CAMERA SHY

It’s when the second set of photos were made that she probably felt like hiding.

Is Suzanne Somers really a femme fatale? Good question. Well, before she became extremely famous playing Chrissy Snow on the 1970s/80s sitcom Three’s Company, she had bit parts in such films as Bullitt, Magnum Force, and the populist thriller Billy Jack Goes to Washington. She also guested on Starsky and Hutch and The Rockford Files. Some may consider all of that a thin résumé. In that case, check out her booking photos below—that’s instant fatale credibility. Those are from March 1970, when she was arrested in San Francisco for passing bad checks, and the bikini shot showing her having a much better time in Puerto Vallarta is from later the same year.

One more crack about my afro and you’re history punk.

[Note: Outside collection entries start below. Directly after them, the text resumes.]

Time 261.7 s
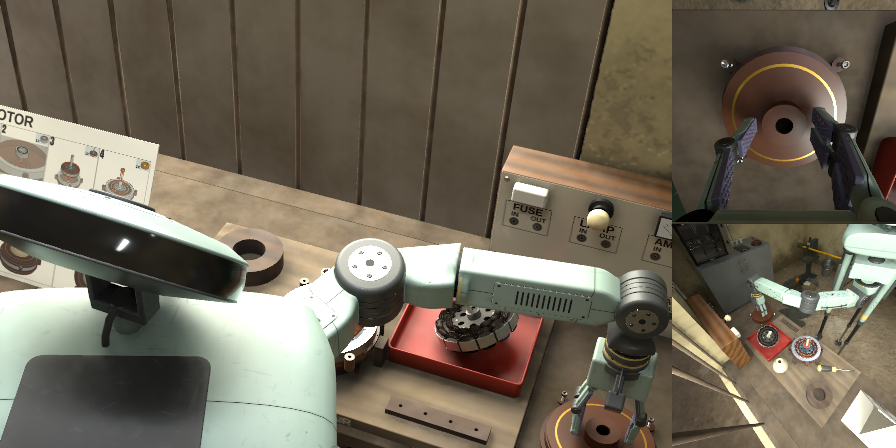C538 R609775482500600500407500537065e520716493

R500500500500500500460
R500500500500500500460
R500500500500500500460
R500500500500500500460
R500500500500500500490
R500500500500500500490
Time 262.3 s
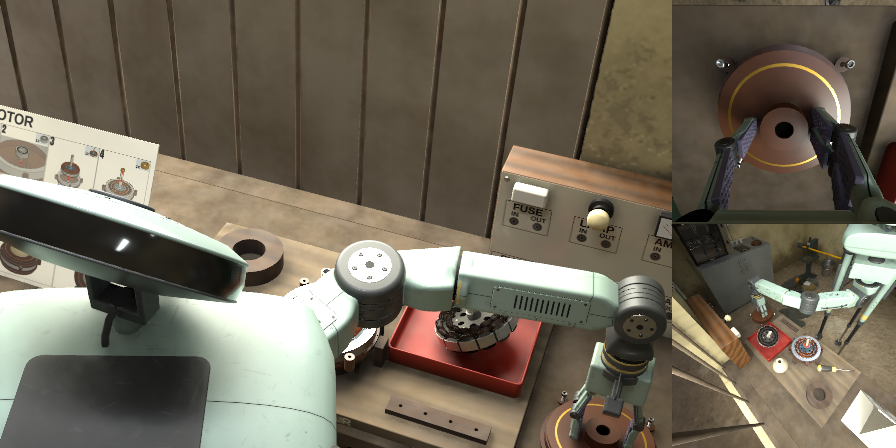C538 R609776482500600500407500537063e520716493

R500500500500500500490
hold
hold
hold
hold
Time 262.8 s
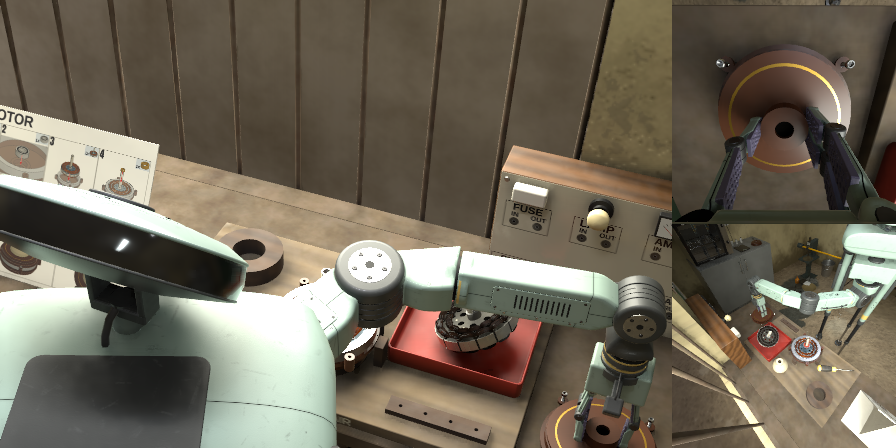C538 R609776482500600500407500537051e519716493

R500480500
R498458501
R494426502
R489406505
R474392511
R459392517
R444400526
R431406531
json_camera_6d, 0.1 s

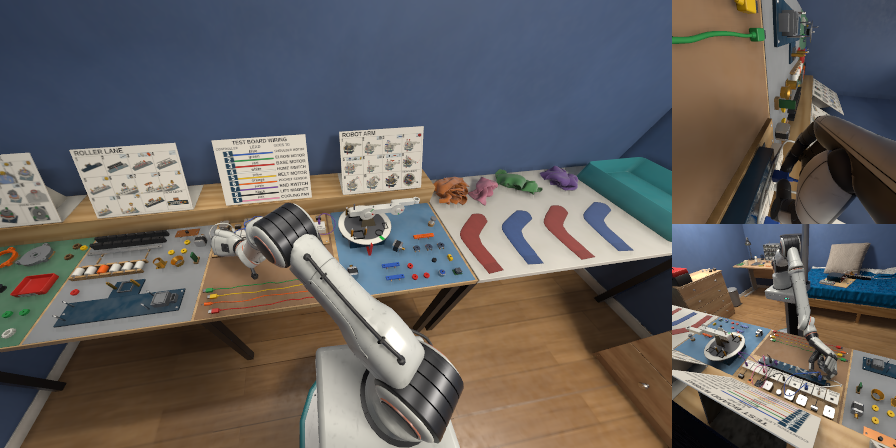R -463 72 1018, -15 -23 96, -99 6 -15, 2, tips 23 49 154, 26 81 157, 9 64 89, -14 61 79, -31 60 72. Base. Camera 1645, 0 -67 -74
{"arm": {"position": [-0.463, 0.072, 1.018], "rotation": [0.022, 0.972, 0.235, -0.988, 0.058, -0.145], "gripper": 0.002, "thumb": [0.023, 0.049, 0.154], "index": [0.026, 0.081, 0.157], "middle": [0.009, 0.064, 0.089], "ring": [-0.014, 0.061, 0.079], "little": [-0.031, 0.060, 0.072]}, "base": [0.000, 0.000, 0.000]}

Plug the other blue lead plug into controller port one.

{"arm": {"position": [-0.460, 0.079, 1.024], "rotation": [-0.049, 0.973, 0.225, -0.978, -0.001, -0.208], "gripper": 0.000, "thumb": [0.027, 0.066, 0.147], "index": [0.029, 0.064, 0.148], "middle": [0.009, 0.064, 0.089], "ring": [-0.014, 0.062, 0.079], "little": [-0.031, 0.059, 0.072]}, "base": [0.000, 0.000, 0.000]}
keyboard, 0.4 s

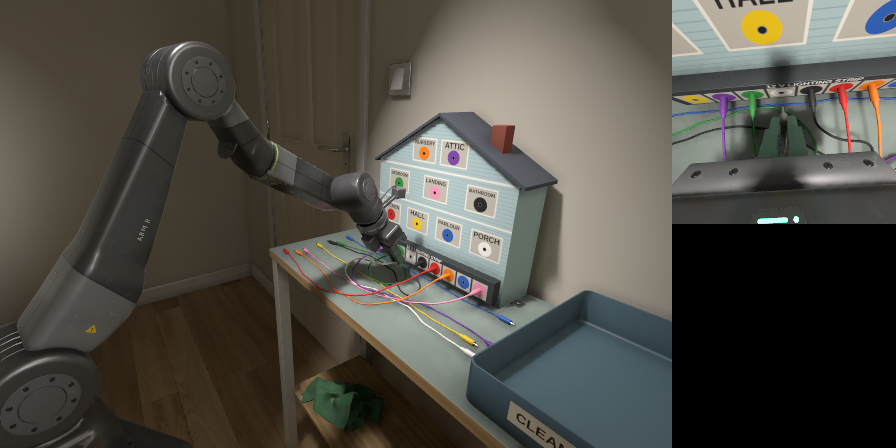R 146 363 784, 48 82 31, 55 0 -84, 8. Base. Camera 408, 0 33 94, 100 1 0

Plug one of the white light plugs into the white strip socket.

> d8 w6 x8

While we’re on the subject of screen legends, here’s one from a different era—Clint Eastwood, on a Japanese poster for Magnum Force, second installment in his five-part Dirty Harry franchise. Having watched Eastwood’s middle-aged disciplinarian Harry Callahan bust caps on various hapless San Francisco miscreants in installment one, seeing him begin to understand in chapter two that corruption starts at the top feels like witnessing major personal growth. It’s just the realization you’d expect him to have given the time period—America’s cherry had been popped by Watergate and Callahan now personified the country’s fresh understanding of reality. The series would eventually loose steam, but Magnum Force strikes a balance between the old reactionary Callahan and the new mature one that makes the film the best in the franchise, in our opinion. It opened in the U.S. thirty-seven years ago this month.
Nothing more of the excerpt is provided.